23/03/2012 06:39 GMT | Updated 23/05/2012 06:12 BST

You Can't Be a Little Bit Equal?

Last Friday evening I, along with Katy B and Emeli Sande, performed at EQUALS Live. The show was part of the WOW Festival; a night hosted by EQUALS and Annie Lennox at the Royal Festival Hall. As well as the excitement of performing with these artists and the legendary Annie Lennox, I was also particularly honoured, for a more personal reason, to act as a spokesperson for EQUALS and all the amazing charities that it supports and promotes.

Before I became a full-time singer and songwriter, I worked for a women's charity in Camden Town called 'Women + Health' as a Holistic Massage Therapist. 'Women + Health' is a women's only centre comprised of a team of complementary therapists and counsellors working to support the most vulnerable women in the borough from a state of crisis back to a state of well-being, at prices determined according to the means of each client.

I was also lucky to work as part of their 'Out-reach' projects in Somers Town and Kilburn (to name a couple) to Bengali women who are sole carers of children with a physical or mental disability. These women care for their children often with little or no respite.

Unforgivably, the UK government has recently cut funding for these projects (as it has for many of the other services that sit on the frontline of supporting women in this country), which means that these outreach projects, along with many of the other specifically targeted programmes initiated by 'Women + Health', are no longer available.

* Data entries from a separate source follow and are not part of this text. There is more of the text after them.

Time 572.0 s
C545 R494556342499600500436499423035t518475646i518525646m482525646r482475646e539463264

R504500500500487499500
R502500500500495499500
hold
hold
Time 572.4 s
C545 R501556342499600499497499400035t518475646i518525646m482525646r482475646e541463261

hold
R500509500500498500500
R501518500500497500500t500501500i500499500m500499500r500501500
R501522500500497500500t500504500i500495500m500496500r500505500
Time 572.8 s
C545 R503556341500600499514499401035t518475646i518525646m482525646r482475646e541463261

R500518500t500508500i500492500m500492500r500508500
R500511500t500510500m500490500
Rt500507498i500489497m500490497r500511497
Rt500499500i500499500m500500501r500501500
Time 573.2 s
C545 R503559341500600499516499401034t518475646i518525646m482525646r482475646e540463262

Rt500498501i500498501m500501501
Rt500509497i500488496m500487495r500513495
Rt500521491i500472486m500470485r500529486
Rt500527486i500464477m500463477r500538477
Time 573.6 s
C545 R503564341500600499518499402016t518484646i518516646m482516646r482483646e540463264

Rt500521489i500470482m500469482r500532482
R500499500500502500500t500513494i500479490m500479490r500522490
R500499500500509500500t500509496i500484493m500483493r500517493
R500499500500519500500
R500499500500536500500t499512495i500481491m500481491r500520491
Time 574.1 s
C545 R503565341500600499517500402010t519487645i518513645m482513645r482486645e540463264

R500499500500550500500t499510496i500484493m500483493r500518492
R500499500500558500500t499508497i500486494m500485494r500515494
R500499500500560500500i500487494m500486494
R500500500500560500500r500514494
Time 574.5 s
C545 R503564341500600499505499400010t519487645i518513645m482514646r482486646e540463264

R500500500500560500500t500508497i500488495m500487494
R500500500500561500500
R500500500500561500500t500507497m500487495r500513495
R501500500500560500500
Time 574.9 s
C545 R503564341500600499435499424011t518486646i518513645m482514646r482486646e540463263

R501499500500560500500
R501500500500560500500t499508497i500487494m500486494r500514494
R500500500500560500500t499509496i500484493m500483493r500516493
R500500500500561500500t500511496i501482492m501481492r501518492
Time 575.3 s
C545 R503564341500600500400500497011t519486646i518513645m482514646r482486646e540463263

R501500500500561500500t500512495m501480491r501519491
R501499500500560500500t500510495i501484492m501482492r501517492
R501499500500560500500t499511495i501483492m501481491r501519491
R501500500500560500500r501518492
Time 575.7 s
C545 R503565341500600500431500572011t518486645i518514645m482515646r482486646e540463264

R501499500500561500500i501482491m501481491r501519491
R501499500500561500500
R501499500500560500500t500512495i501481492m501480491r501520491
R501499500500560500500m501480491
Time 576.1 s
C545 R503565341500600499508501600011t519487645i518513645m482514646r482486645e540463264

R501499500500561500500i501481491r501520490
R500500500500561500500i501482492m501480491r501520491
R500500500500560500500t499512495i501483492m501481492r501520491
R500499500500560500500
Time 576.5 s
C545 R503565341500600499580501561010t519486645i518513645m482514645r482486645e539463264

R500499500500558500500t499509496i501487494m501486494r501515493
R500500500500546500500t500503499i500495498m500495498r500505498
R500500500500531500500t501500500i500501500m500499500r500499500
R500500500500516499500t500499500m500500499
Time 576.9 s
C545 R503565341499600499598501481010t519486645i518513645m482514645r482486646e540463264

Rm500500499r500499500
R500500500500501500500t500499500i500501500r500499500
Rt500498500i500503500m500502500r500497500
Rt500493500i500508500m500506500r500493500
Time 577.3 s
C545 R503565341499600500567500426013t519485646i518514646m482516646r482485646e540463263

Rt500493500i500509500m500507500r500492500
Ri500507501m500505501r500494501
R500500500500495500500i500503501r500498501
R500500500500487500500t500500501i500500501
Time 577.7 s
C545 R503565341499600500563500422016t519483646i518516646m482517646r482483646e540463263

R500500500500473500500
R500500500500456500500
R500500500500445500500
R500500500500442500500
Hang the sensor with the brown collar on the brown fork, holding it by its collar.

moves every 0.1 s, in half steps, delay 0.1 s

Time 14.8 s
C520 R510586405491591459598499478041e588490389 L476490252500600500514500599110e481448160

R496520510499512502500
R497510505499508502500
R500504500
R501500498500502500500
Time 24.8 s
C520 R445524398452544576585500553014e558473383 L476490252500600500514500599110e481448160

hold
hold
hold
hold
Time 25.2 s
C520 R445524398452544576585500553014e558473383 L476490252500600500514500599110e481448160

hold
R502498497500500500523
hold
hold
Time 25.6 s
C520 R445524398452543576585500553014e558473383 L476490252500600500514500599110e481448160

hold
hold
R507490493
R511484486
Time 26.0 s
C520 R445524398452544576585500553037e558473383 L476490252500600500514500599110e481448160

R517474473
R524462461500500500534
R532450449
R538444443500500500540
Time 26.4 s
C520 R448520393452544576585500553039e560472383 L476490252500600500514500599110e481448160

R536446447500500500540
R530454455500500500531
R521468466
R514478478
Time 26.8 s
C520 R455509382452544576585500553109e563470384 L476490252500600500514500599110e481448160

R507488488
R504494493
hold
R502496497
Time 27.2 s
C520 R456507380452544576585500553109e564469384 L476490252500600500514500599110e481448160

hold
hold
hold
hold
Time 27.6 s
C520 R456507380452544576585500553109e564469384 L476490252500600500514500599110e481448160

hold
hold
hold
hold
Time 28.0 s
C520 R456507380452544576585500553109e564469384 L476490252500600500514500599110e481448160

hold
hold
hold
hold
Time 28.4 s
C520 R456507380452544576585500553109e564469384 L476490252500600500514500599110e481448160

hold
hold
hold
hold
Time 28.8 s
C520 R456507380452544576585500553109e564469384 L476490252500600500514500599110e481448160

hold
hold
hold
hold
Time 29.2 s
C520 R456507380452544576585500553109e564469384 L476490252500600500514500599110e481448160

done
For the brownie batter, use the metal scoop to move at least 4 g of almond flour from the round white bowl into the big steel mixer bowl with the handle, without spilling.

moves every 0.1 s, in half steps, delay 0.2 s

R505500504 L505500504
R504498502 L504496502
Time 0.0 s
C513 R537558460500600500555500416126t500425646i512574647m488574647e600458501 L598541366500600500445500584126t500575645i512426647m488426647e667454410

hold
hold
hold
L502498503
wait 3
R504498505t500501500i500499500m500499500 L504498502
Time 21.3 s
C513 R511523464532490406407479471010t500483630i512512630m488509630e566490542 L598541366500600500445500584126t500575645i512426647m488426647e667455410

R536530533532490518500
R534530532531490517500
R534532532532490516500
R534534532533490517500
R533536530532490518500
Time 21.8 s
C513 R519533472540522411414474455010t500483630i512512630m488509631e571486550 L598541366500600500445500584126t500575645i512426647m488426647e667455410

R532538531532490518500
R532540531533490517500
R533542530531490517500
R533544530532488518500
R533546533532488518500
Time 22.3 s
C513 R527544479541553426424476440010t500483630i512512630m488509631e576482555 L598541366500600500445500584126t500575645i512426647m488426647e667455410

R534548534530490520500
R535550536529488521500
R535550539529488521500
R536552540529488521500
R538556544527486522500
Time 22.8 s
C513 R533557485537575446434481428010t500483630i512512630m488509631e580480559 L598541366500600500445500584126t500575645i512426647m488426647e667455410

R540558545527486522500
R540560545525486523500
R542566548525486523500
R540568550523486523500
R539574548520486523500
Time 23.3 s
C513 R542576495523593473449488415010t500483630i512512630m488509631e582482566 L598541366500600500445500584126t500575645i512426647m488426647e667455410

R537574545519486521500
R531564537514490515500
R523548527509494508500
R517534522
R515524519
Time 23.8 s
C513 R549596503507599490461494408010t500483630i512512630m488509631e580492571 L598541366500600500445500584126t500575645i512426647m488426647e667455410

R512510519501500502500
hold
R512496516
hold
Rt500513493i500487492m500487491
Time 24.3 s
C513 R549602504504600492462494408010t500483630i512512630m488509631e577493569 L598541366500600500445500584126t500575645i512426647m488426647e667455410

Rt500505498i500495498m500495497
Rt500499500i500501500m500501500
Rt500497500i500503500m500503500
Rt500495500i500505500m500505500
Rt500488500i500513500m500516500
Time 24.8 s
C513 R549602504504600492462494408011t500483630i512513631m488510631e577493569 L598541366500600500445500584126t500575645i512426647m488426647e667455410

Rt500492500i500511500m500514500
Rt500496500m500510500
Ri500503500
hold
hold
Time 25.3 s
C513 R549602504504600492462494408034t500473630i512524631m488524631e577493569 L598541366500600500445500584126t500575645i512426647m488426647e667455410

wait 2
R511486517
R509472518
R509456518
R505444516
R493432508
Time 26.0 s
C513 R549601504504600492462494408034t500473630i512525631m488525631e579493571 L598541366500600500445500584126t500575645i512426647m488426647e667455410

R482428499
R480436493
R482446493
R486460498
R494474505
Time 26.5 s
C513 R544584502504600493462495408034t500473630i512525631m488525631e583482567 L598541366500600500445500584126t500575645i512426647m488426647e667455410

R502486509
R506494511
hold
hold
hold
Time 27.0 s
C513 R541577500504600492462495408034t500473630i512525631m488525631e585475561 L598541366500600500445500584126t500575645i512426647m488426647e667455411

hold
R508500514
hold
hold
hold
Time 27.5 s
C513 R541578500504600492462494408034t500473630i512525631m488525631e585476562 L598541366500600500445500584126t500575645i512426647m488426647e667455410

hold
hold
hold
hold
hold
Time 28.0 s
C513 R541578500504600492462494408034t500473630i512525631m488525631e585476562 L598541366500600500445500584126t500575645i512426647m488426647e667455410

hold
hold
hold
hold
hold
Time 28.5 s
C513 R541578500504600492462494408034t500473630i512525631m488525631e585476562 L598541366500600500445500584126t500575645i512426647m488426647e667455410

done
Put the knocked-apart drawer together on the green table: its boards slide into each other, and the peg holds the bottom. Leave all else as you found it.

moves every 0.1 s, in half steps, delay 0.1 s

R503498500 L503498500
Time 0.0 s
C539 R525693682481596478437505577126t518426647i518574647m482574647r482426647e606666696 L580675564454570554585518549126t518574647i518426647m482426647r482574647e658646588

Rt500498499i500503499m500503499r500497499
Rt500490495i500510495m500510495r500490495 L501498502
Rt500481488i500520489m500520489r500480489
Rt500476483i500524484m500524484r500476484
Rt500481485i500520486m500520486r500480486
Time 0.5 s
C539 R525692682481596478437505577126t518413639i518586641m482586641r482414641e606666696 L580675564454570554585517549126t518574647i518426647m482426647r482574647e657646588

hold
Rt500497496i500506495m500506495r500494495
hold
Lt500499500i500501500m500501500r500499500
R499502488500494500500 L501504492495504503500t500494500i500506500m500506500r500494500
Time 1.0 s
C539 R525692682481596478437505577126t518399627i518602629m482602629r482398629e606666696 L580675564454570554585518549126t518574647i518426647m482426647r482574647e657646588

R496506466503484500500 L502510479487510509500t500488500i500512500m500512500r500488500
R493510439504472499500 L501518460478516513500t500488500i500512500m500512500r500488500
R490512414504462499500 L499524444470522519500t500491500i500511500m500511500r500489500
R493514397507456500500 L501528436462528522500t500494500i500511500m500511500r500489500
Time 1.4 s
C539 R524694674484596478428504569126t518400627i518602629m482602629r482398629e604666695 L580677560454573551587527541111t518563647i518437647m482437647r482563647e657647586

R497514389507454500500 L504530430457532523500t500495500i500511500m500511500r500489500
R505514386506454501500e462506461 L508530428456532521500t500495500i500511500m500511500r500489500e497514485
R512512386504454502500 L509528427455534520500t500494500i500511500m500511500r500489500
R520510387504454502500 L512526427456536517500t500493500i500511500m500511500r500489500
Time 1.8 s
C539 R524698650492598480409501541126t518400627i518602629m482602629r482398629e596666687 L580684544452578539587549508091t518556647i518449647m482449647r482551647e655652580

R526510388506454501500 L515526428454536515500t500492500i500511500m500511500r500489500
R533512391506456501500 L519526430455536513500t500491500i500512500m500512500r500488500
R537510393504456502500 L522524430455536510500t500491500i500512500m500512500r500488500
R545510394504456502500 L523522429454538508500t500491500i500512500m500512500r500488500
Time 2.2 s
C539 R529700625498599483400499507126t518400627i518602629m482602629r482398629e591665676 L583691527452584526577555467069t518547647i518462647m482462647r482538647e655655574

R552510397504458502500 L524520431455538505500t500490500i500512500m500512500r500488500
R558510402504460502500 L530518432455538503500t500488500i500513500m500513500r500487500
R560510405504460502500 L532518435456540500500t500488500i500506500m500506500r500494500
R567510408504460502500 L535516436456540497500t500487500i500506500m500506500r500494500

Within the centre itself, the spectrum of crisis with the women I treated each week was very broad indeed; experiences ranged from exhaustion, to chronic post-natal depression, to domestic violence to the trauma experienced as a result of bodily disfigurement. The kind of work I did with each client was incredibly varied and always determined by their very specific, emotional and physical needs. One woman I treated for nearly a year had been so chronically depressed after the birth of her baby, that she had been suicidal, a state exacerbated by a series of mis-diagnoses as none of the doctors she had seen would diagnose her with post-natal depression.

Another woman I treated was so deeply traumatised after years of domestic abuse that, at first, although she had come to me for massage, in fact all she wanted was for me to place my hands gently on her arms and hands; any more was just too overwhelming as she was not yet able to disassociate touch with violation. This process was one of physical and emotional rehabilitation; redefining her personal space as something that was her own, something that she was in control of; re-defining touch as something that was safe and reassuring, not something that was only designed to hurt and abuse her.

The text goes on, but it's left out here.